The third post in this series on Romanticism will delve into this idea of quality of imagination and in particular, the quality of the romantic imagination.
See Part III of this series here.
I believe it was Einstein who said that 'Imagination is more important than knowledge.'
This is an excellent essay, on a topic that is not sufficiently discussed. Romanticism is probably the most ambivalent cultural movement in Christian history—there seems to be so much good hopelessly entangled with so much bad that one hardly knows what to think about it in the end. Even for secular scholars just trying to understand Romanticism from a philosophical or aesthetic standpoint, contradictions abound. A hundred years ago, the philosopher Arthur Lovejoy gave an influential lecture in which he basically said that no one can really make sense of Romanticism: “The word ‘romantic’ has come to mean so many things that, by itself, it means nothing. It has ceased to perform the function of a verbal sign. When a man is asked, as I have had the honor of being asked, to discuss Romanticism, it is impossible to know what ideas or tendencies he is to talk about.” He offers this (somewhat exaggerated) conclusion with a note of despair, since “philosophers, in spite of a popular belief to the contrary, are persons who suffer from a morbid solicitude to know precisely what they are talking about.”
In any case, I really like the way you’ve attempted to parse out the nature and implications of the movement from a traditional Christian perspective. This needs to be done because the influence of Romanticism, sometimes beneficial and sometimes baleful, is still with us.

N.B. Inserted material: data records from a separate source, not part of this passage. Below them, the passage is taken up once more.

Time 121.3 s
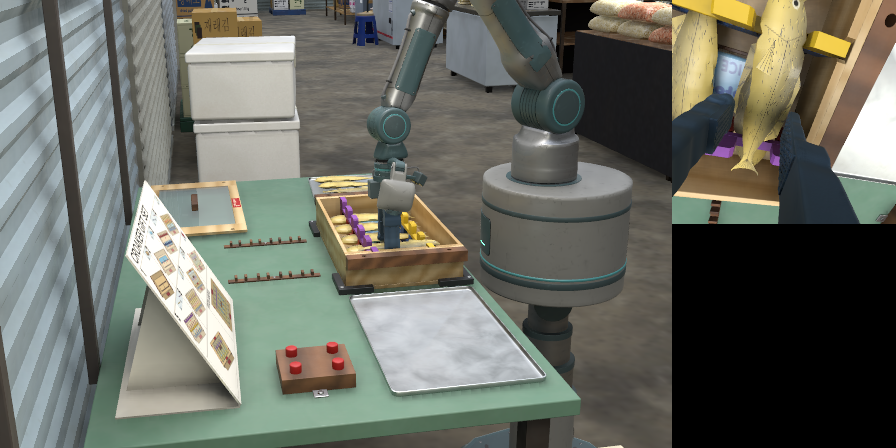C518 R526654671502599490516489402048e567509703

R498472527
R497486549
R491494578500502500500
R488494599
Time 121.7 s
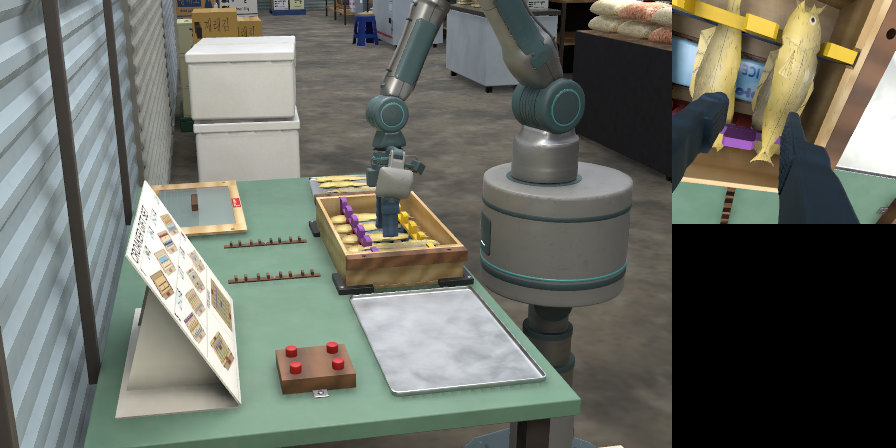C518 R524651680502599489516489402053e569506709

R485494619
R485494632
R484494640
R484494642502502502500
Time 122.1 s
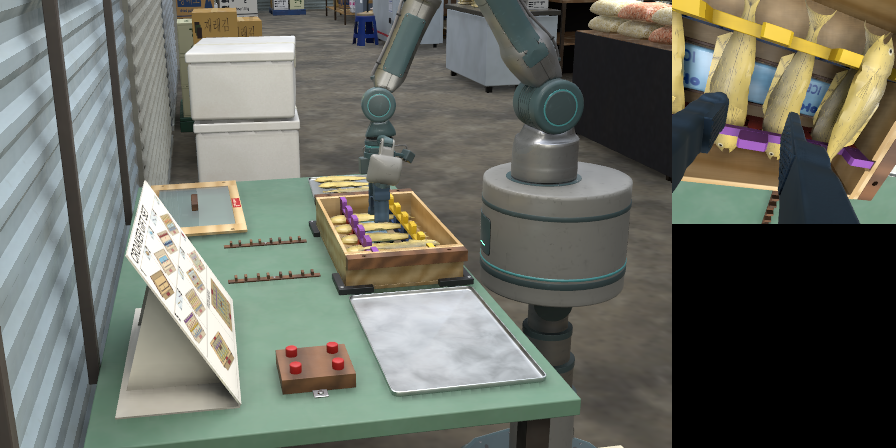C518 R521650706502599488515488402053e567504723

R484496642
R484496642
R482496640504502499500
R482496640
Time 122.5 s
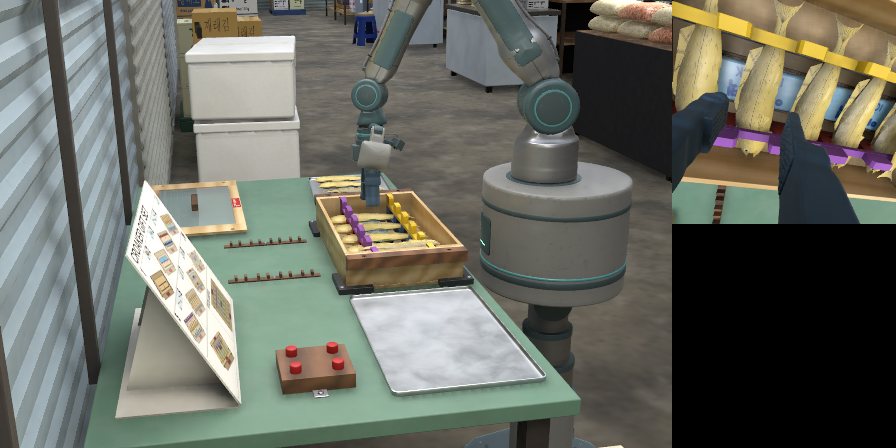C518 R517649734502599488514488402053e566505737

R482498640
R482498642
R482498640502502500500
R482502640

But to end on a positive note, we must thank the Romantics for defending the imagination—or what might be more accurately termed, in their case, the “fullness of the interior life”—from the onslaught of rationalism and empiricism. Keats captures it memorably in “Lamia,” where by “philosophy” he means something closer to what we call “science”:
...Do not all charms fly
At the mere touch of cold philosophy?
There was an awful rainbow once in heaven:
We know her woof, her texture; she is given
In the dull catalogue of common things.
Philosophy will clip an Angel’s wings,
Conquer all mysteries by rule and line,
Empty the haunted air, and gnomed mine—
Unweave a rainbow, as it erewhile made
The tender-person’d Lamia melt into a shade.